How can we overcome barriers to assistive technologies?

What’s happening? Over 2.5 billion people worldwide need at least one assistive device to help them live more independent and productive lives, more than double previous estimates, according to a World Health Organization (WHO) and UNICEF report. It highlights vast disparities in access to devices such as spectacles, wheelchairs, hearing aids, memory aids, and prostheses, ranging from under 3% in low-income countries to 90% in wealthier ones. High cost, lack of awareness, poor product quality and availability were cited as common barriers to access. Tedros Adhanom Ghebreyesus, WHO director-general, said the inequality must be addressed. (Health Policy Watch)

Why does this matter? The authors stress that an ageing population and a rise in non-communicable diseases such as heart attack and stroke – a major cause of disability – will see the number of people relying on these devices swell to 3.5 billion by 2050.
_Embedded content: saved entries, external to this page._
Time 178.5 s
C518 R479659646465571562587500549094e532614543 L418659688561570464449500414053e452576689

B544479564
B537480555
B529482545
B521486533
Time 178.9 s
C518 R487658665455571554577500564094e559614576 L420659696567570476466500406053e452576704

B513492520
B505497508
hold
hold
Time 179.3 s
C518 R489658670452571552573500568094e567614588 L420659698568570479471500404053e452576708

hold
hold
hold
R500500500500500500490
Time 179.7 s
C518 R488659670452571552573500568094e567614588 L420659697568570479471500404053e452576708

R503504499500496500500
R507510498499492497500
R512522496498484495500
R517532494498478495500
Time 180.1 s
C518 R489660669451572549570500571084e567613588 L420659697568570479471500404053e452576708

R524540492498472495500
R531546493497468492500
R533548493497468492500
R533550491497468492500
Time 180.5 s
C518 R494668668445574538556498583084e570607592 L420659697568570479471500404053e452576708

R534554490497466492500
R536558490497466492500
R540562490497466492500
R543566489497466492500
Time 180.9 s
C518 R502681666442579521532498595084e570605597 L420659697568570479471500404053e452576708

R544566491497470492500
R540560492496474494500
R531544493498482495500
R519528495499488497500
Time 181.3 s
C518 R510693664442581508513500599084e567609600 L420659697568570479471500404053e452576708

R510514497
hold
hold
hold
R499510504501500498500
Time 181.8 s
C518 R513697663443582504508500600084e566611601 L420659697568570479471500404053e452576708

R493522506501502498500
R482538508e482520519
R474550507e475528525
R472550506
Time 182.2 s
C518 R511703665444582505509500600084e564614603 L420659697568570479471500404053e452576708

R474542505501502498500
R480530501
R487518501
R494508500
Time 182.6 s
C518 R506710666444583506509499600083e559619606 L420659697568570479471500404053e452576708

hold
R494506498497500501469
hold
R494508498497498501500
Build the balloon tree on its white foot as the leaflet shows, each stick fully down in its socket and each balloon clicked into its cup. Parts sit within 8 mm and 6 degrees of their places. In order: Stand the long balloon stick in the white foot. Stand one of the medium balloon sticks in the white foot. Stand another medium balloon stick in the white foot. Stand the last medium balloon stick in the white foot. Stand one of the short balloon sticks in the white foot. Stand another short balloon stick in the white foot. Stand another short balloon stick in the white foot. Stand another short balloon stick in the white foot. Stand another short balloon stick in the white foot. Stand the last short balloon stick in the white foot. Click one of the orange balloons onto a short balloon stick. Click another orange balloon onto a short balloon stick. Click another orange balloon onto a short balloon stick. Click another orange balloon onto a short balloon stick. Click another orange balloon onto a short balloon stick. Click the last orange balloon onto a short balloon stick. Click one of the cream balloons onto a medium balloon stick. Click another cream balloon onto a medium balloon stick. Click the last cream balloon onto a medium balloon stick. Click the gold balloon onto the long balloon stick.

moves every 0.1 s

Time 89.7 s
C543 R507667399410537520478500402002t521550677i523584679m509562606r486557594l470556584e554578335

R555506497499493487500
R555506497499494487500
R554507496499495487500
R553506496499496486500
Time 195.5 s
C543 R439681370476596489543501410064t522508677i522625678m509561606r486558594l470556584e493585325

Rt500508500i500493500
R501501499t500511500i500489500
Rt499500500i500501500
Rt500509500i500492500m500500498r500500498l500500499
Most of the 330,000 people from 35 countries surveyed for the report said they had to pay for such technologies themselves. For those on lower incomes, this raises the risk of poverty and dependency, thus lowering quality of life and wellbeing.

Looking after the young – For children with disabilities, a lack of access to assistive devices – even the most basic – can mean they miss out on the education and training they need to contribute to the future workforce and to their communities, UNICEF’s executive director Catherine Russell said.

The result is they are less likely to finish school, be more likely to face unemployment and suffer long-term harms associated with stigma and exclusion, she added. This group may also have additional challenges due to assistive devices needing to be replaced or adapted as they grow.

Age concerns – At the other end of the spectrum, people are increasingly expressing the desire to remain living in their own homes for as long as possible as they grow older. Assistive technologies – alongside other household accessibility and safety modifications – can help these generations better maintain the independence and mobility to do so. Even when older people don’t have any problem with accessing devices, stigma surrounding ageing, feeling the need to be in control and privacy issues with digital products can be a barrier to their adoption until they become a last resort.

Possible solutions – Both these cases highlight a clear need for improved access to assistive technologies and the removal stigma around their use for anyone requiring them.

The report presents a range of suggestions to tackle these issues such as organising assistive technology services around the individual and their environment instead of the condition they have or financial availability. Safety, availability and cost of products also needs addressing and it’s noted that repair, refurbishment and reuse can be of benefit here. Raising stakeholder and public awareness about the need for assistive technologies and better product design can help with de-stigmatisation.

Here come the robots – Technologies are advancing quickly, particularly in robotics. For example, Service Robotics’ GenieConnect can help older people and people with learning disabilities live independently for longer by reminding them to carry out daily tasks, take medication and tracking mental health. The device also helps reduce loneliness via video calls with friends, family and care givers. A similar offering is Intuition Robotics’ ElliQ care companion, which the New York State Office for the Aging will give to 800 of its older residents.

There’s also exoskeletons, such as ReWalk’s Reboot system that’s being designed to help with the rehabilitation of stroke and other neurological injuries. A recent trial also found that an exoskeletal robot called HAL (Hybrid Assisted Limb) can help people with neuromuscular disorders – such as spinal muscular atrophy and amyotrophic lateral sclerosis – improve their gait and ability to perform walking exercises.

Further thought – Robots that can help all of us in our homes may not be so far in the future. Dyson recently revealed it’s created a division devoted to robots capable of doing household tasks, such as vacuum cleaning seat cushions, washing dishes and tidying up. Exoskeletons to supercharge our physical abilities may be some time away yet, but it’s expected that, one day, they could become commonplace.